Lesson 18

“Go into politics or emigrate?”
This was the Facebook status of a London-based friend of mine on Friday last week.
It made me giggle on a sad day.
And I’d just been having the same thoughts.

Agree or disagree with the EU Referendum result, it’s been a hotly-debated topic.
Being in London on Friday, it was clear to see that we, as a collective group, were left bewildered and demoralised by the whole thing.
There was a resounding cry of “what do we do now?!” from around the city.
People seemed to feel at a loss.

The discussions I had through the day and night and into the weekend were mostly along the lines of “so, what now?”.
Many of us are clinging to the rumours and theories of the many ways in which the exit still won’t happen or may be blocked.
A lot of us are considering relocations to Scotland, Northern Ireland, Canada and New Zealand (amongst other countries).
But, as I wondered what to write this week – and whether to write ANOTHER political post (despite my original life plan to keep my personal political leanings and opinions fairly quiet) – I read through a couple of the rough draft post ideas I’d jotted down.
I found this:

when do i give up?

do i give up?

what is giving up?

what the hell am i doing?!

These notes were made in relation to my life/career.
(And are still thoughts I grapple with daily)
But, they seem to be appropriate in a more global sense this week.

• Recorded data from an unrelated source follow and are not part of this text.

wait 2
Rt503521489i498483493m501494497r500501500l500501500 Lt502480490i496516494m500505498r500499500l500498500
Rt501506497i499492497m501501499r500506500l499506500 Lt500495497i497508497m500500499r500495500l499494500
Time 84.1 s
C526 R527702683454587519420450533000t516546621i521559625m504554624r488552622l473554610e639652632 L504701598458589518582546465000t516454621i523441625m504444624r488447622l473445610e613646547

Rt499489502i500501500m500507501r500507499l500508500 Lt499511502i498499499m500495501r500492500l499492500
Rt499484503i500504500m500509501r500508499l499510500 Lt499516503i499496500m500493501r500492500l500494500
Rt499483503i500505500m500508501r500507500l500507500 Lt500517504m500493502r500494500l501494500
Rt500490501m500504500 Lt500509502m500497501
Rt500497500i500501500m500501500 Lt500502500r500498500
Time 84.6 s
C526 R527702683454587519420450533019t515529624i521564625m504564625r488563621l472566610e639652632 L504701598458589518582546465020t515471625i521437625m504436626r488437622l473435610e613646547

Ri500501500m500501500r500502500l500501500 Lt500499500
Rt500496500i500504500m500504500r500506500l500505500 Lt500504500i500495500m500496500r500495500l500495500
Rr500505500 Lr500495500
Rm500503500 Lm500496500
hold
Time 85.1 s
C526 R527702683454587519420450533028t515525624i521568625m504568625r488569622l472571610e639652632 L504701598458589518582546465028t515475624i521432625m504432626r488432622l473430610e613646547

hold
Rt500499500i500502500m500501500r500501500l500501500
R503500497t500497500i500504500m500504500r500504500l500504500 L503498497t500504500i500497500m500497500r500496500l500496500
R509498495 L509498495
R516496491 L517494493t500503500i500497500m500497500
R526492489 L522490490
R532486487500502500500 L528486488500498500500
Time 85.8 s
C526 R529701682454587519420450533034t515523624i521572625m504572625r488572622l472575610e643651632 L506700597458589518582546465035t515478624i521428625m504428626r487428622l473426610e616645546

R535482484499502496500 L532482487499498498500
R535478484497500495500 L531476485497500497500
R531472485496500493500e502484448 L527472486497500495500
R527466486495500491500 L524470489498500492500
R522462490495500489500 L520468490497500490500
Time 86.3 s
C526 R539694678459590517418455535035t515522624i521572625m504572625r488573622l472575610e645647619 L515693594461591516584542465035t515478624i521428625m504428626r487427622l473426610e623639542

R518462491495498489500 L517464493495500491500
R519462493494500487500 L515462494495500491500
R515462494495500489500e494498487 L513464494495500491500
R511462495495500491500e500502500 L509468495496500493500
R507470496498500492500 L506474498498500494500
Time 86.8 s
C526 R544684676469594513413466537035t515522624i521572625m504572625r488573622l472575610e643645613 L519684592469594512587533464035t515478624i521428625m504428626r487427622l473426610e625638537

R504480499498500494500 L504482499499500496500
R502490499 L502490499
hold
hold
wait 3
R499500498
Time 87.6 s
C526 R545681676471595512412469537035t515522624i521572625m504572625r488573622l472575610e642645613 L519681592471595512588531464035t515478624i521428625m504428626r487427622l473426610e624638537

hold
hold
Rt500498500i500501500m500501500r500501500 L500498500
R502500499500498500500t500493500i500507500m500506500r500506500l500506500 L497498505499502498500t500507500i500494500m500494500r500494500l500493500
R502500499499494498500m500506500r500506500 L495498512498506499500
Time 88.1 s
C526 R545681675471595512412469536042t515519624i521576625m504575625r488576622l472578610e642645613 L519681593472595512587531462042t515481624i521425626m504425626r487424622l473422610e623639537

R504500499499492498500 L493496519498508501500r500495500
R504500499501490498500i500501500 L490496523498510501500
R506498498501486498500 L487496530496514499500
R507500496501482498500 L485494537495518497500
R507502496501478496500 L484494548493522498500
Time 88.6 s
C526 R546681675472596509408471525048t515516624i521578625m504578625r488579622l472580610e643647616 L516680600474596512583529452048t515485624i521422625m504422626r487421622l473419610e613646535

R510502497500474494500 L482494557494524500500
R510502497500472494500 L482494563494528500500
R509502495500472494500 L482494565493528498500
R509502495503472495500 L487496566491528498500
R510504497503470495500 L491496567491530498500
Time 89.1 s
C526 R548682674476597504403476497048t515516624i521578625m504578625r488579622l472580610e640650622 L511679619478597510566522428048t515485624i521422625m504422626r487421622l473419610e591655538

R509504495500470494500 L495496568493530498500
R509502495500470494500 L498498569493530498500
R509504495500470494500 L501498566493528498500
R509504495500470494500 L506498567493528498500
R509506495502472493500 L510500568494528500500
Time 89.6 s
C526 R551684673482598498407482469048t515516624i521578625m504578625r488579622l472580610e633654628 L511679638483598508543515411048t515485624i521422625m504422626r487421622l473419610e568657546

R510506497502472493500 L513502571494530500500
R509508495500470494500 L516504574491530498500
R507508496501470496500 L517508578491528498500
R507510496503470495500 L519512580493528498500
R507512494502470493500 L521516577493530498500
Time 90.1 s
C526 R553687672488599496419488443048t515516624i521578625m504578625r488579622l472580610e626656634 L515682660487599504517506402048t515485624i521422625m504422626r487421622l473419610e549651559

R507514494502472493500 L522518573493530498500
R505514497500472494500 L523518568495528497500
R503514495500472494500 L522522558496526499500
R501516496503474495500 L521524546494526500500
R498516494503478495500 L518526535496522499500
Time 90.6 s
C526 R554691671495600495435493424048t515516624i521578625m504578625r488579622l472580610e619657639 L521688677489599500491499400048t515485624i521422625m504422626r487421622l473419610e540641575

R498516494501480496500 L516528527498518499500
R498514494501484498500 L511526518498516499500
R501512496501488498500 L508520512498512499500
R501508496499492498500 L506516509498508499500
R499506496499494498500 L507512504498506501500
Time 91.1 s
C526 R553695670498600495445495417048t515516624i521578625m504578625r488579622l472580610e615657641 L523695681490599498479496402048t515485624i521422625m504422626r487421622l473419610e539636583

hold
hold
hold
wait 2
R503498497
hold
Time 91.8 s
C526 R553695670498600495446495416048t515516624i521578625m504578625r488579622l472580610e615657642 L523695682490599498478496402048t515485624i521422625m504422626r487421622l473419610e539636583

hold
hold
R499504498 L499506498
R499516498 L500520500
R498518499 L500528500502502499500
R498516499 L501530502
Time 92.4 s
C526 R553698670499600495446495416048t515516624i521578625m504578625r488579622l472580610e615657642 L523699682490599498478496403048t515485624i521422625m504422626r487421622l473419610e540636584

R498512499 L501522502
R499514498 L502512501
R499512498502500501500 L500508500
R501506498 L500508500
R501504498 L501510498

When do I give up on the country I’ve adopted?
Do I give up on it?
Do I give up on believing in the political system I’m so invested in?
What is giving up – is it opting out of voting?
My votes never seem to make a difference, so do I just stop?
A friend noted to me that she’s never once voted for the party who ended up winning an election.
I realised I’m in the same boat.

What the hell am I doing?

Maybe I should go into politics.

I did make a joke on Friday:
I vote that the left-wingers start our own Utopian society on Mars and we leave these Brexit-voting, Trump-loving, immigrant-hating arseholes to go down with the climate changing planet (since they seem to be the ones denying that the planet is dying anyway).
I realise this is exceptionally unfair.
Just because someone voted for the Brexit, does not mean that they’d vote for Trump if given the choice.
It doesn’t necessarily mean they are a xenophobe – as we’ve seen, there are MANY reasons that Brits voted to leave the EU.
They aren’t all arseholes.
And they’re not all climate change deniers.
But I am all up for living in a place where humanity and respect are not forgotten qualities.
Again, I realise that not all left-wing supporters are nice about their views.
I’m not saying they’re all violent, narrow-minded idiots and we’re all pacifistic, open-minded angels.
Not at all.
And I’ve become aware that because I spend so much of my time interacting with people who share my idealistic ideologies, it’s easy to become complacent.
Arrogant, even.

But can’t I do something?

As the debating nerd I was at high school, a foray into politics was oft suggested to me.
It’s something I thought would be good in theory, but very much like Communism, not so great in practice.
I’d be good at the making of impassioned speeches.
At the rocking of a fashion-forward image.
At the kissing babies and posing for photos and walking around town looking like I am happy to be there.
But at the wading through never-ending policies and red-taped, bureaucratic bullshit?
No thanks.
I watched plenty of Yes, Minister as I was growing up.
I know how it works.
Or doesn’t – as the case may be.

Lesson 18

If you’re disillusioned with things.
Any things.
Then change them.

I don’t know.
That’s what we figure out together, I guess.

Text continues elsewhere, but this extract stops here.